Olathe, KS -- (SBWIRE) -- 10/28/2014 -- Galbrecht Eyecare in Olathe, Kansas announced today the addition of a cutting edge new technology that promises to revolutionize the detection of glaucoma. The Zeiss Glaucoma Detection with Variable Corneal Compensation (or GDx VCC) performs a non-obtrusive scan of a patient's retina to measure the thickness of the retinal nerve fiber layer (RNFl) without the need to dilate the eye. Changes in the thickness of the nerve layer is an early indicator of glaucoma. The GDx VCC assesses the eye from both a structural and functional point of view and detects structural changes in the retinal nerve fiber layer. This helps to detect early signs of glaucomatous structural damage.
In a healthy eye, a clear fluid called aqueous humor circulates inside the front part of the eye. To keep healthy eye pressure, the eye constantly produces a small amount of aqueous humor while the same amount of the fluid leaves your eye. With glaucoma, the aqueous humor does not leave the eye properly, raising fluid pressure in the eye. Over time, this causes damage to the optic nerve fibers. This can cause irreversible loss of vision. Because it progresses so gradually, more than half of people with glaucoma aren't aware they have it until significant vision has already been lost. If detected and treated in its early stages, blindness can almost always be prevented.
While older glaucoma tests measured eye pressure or the effect that glaucoma had on the patient’s overall visual field, the GDx uses a type of scanning laser to measure the thickness of the RNFl. This increases the likelihood of catching signs of glaucoma early enough to make a real difference for patients.
Before the GDx there was also no way of digitally scanning the fundus to look for subtle changes. Eye doctors relied solely on the patient’s symptoms and other test results to decide if the current treatment regimen was working. Dr. Galbrecht relates, “Patients with glaucoma appreciate this test because they can see if there are changes from one visit to the next. This indicates whether the current medication regimen is working or not, and allows the doctor to shift treatment accordingly if necessary”.
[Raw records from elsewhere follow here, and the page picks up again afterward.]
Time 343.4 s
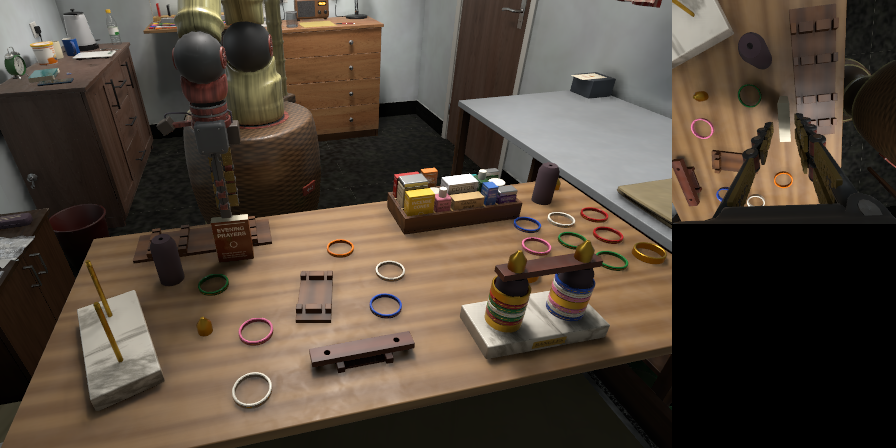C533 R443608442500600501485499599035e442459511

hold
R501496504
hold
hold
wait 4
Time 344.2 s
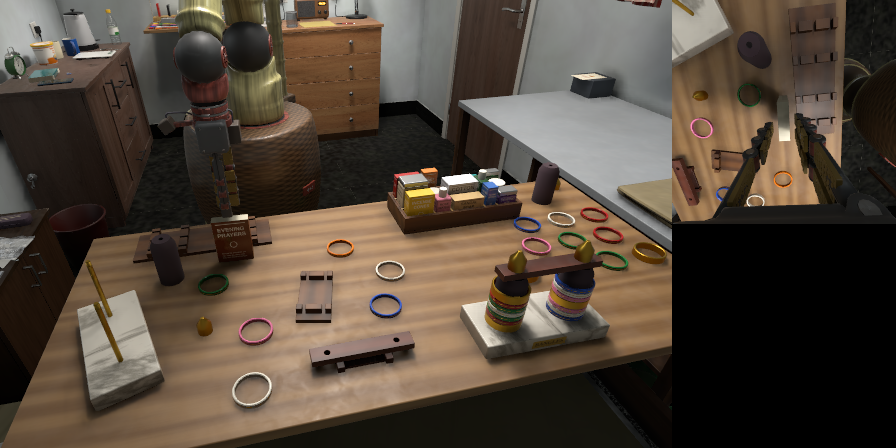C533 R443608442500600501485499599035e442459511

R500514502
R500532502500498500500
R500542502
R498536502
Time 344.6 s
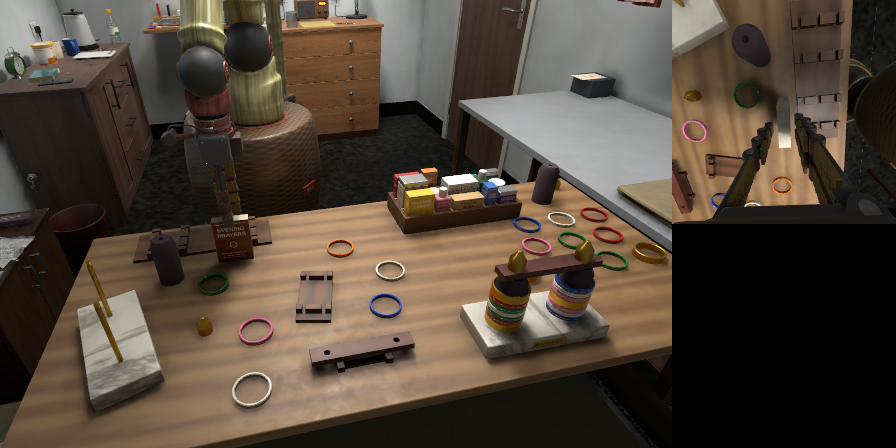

When asked to cite an example of how the GDx has already begun to help her patients, Dr. Galbrecht had the following to say: “I had a patient who was having trouble seeing as well as she thought she should. She was seeing halos around lights and had blurred vision. She was also having headaches and nausea, although she didn't realize that these were connected to her eye condition. She also had no family history of glaucoma or indications of high risk. Soon after the new technology arrived, we tested her as a precaution, without suspecting that we would see anything out of the ordinary. After looking at the pictures, graphs and statistical data provided by the GDx, we were able to detect indications of glaucoma and treat her accordingly. Because we caught it early, I am happy to say that she is doing very well. It is not at all clear it would have turned out this way without the GDx.”